# loading required libraries
library(tidyverse)
library(ggplot2)
##Question 1: In a study of squirrels, the weight of 50 female and 50 male squirrels was measured. The observations are in the columns FEMALE and MALE (Squirrels dataset).
#loading squirrel data from excel
library(readxl)
Squirrel_data <- read_excel("C:/Users/LIEWY/Downloads/Assignment 1 data(1)(1).xls", sheet = "Squirrels")
View(Squirrel_data)
1A. Plot the data using histogram(s) and boxplot(s).
#Histogram of male squirrel weight distribution
Squirrel_data %>%
ggplot(aes(x = MALE))+
geom_histogram(binwidth = 0.05, colour = "black", fill = "lightblue")+
labs(x = 'Weight (kg)', y = 'Frequency (n)', title = "Distribution of male squirrel weights")+
theme_minimal()
#histogram of female squirrel weight distribution
Squirrel_data %>%
ggplot(aes(x = FEMALE))+
geom_histogram(binwidth = 0.05, colour = "black", fill = "lightpink")+
labs(x = 'Weight (kg)', y = 'Frequency (n)', title = "Distribution of female squirrel weights")+
theme_minimal()
#data frame currently stores weight data in columns; x variable is sex (categorical), y variable is weight
#x variables are currently just headings amd need to be 'paired' with their respective data points in a combined column
Squirrel_new <- Squirrel_data %>%
pivot_longer(cols = c(MALE, FEMALE), #converts rows (in this case, MALE and FEMALE, into columns
names_to = "Sex", #assigns MALE/FEMALE to their respective data points
values_to = "Weight") #existing weight values are labelled as 'weight'
# Plotting boxplot comparing the weights of both squirrel sexes
ggplot(Squirrel_new, aes(x = Sex, y = Weight, fill = Sex)) +
geom_boxplot() +
labs(title = "Comparison of Male and Female Squirrel Weights",
x = "Sex",
y = "Weight (kg)") +
theme_minimal()
1B. Perform a two-sample t-test and a Mann-Whitney test.
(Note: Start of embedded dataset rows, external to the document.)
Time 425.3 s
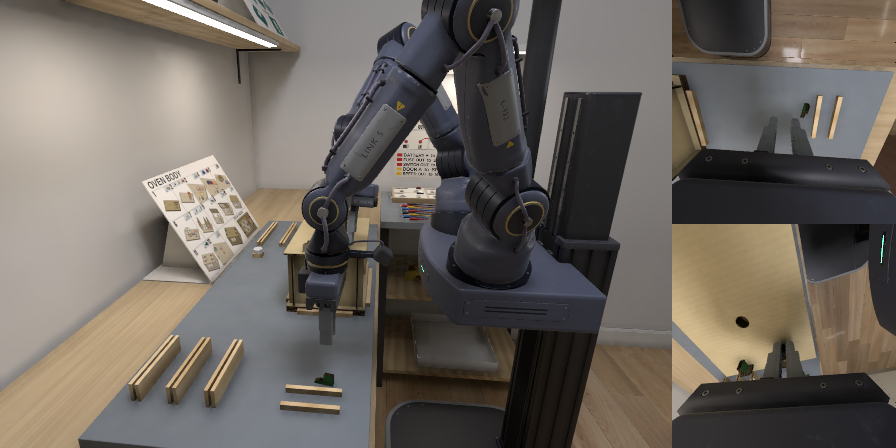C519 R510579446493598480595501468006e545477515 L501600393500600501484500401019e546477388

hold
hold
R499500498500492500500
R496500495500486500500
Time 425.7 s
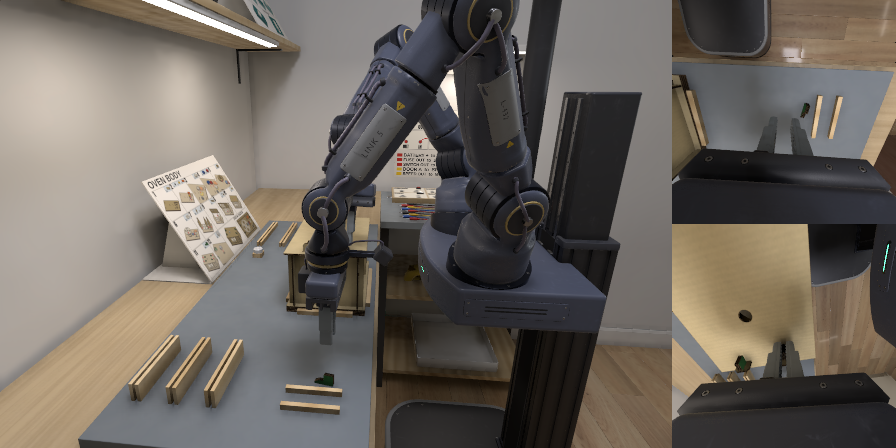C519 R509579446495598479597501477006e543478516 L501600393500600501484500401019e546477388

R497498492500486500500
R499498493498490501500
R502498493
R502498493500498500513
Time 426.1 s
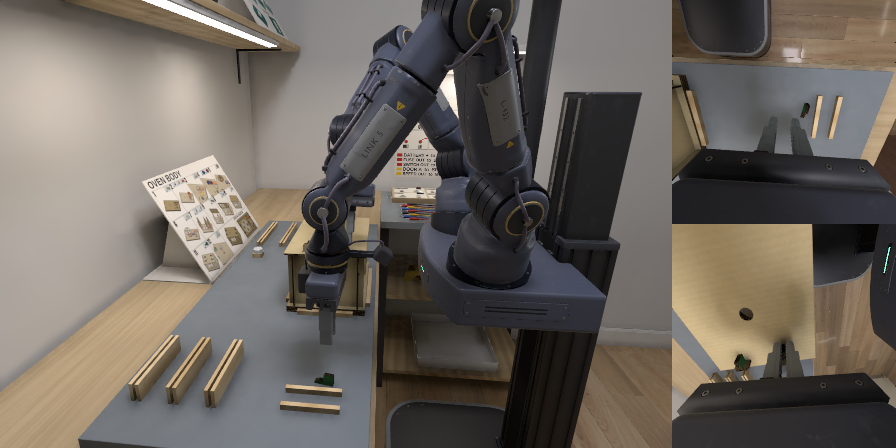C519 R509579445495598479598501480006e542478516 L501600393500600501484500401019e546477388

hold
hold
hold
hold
#Performing two-sample t-test
squirrel_t <-t.test(Weight~Sex, data = Squirrel_new, var.equal = TRUE)
print(squirrel_t)
##
## Two Sample t-test
##
## data: Weight by Sex
## t = -2.1662, df = 98, p-value = 0.03272
## alternative hypothesis: true difference in means between group FEMALE and group MALE is not equal to 0
## 95 percent confidence interval:
## -0.139492762 -0.006107238
## sample estimates:
## mean in group FEMALE mean in group MALE
## 0.5180 0.5908
#Performing Mann-Whitney test
squirrel_MW <-wilcox.test(Weight~Sex, data = Squirrel_new, exact = FALSE )
print(squirrel_MW)
##
## Wilcoxon rank sum test with continuity correction
##
## data: Weight by Sex
## W = 1012, p-value = 0.1014
## alternative hypothesis: true location shift is not equal to 0
1C. What features of the plots suggest that the use of a parametric test may be unwise?
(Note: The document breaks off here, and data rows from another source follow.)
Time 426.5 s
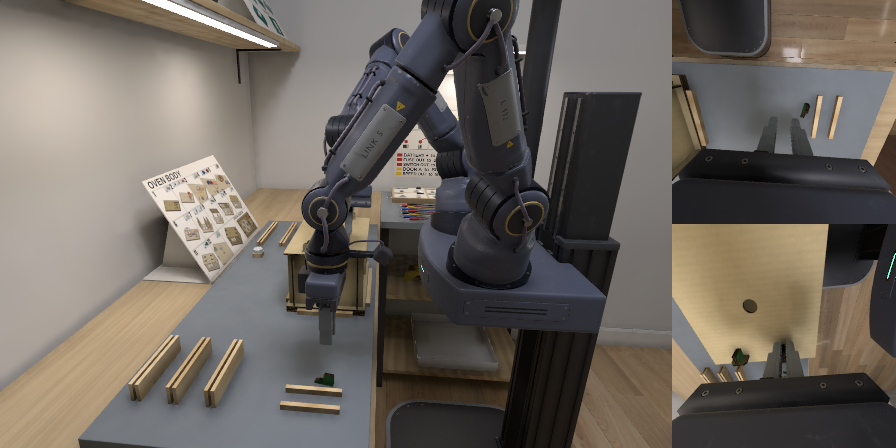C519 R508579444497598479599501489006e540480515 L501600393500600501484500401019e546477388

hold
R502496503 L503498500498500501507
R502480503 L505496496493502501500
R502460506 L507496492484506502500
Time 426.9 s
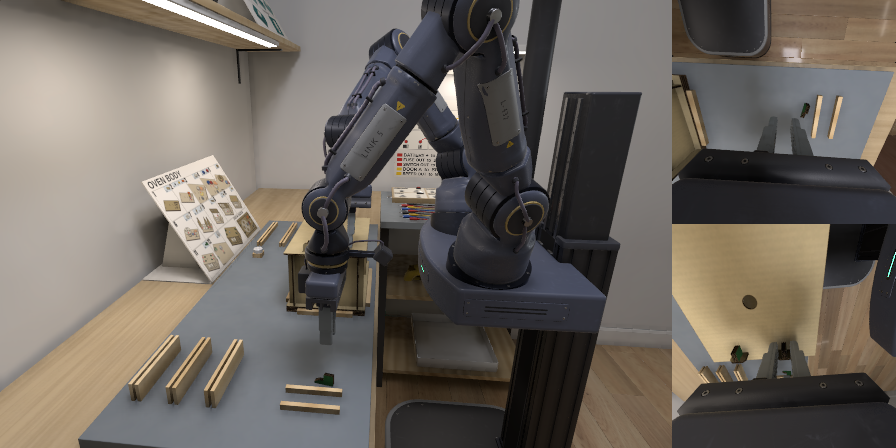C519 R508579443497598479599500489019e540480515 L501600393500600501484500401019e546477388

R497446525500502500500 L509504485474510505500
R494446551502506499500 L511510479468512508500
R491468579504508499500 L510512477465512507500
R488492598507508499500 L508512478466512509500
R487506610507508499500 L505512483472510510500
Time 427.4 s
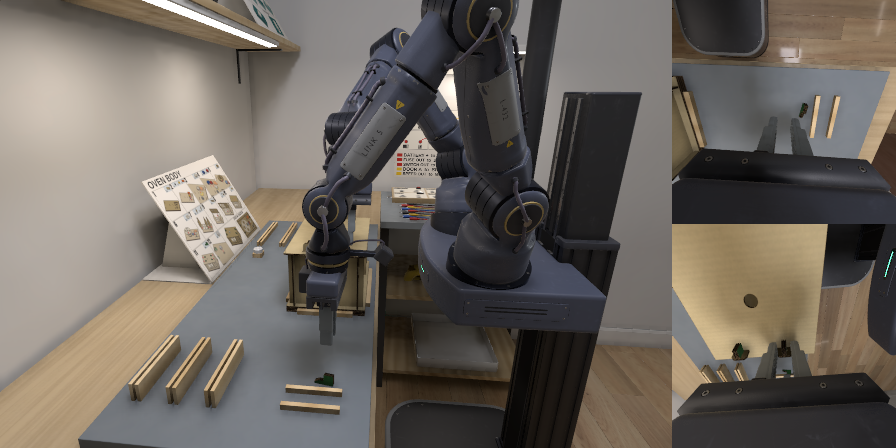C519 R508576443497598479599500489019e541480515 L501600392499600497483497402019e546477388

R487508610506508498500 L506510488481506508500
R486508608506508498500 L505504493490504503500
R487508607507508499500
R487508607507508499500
The histograms and boxplots plotted both show that the weights of either gender are positively skewed. This suggests that the 2 sets of weight data are not normally distributed for either gender, and hence a parametric test that assumes normality should not be used.
1D. From the results of the (parametric) t-test, report the t, dfs, and p-values, and interpret them.
Parametric test: Two Sample t-test The test statistic is the t-value. In this case, it compares the true difference of means of male and female squirrel weights to the hypothesized difference, which is 0. The larger the t-value (be it positive or negative), the larger the variability between the true difference and hypothesized difference, and the higher the probability that the observed variability is significant. The t-value of this test was -2.1662, which suggests that female squirrels weigh less than male squirrels. Since the p-value 0.03272 < 0.05, this observation is significant and the null hypothesis that states that this difference would be 0 should be rejected in favour of the alternative hypothesis.
The degrees of freedom, df = 98, is the number of values that were considered in estimating the variability of the difference in means from the hypothesized mean. In this case, df = 100 - 2, where 100 is the number of squirrels from the dataset and 2 is derived from the number of times the mean of each group was calculated, where each instance is a constraint.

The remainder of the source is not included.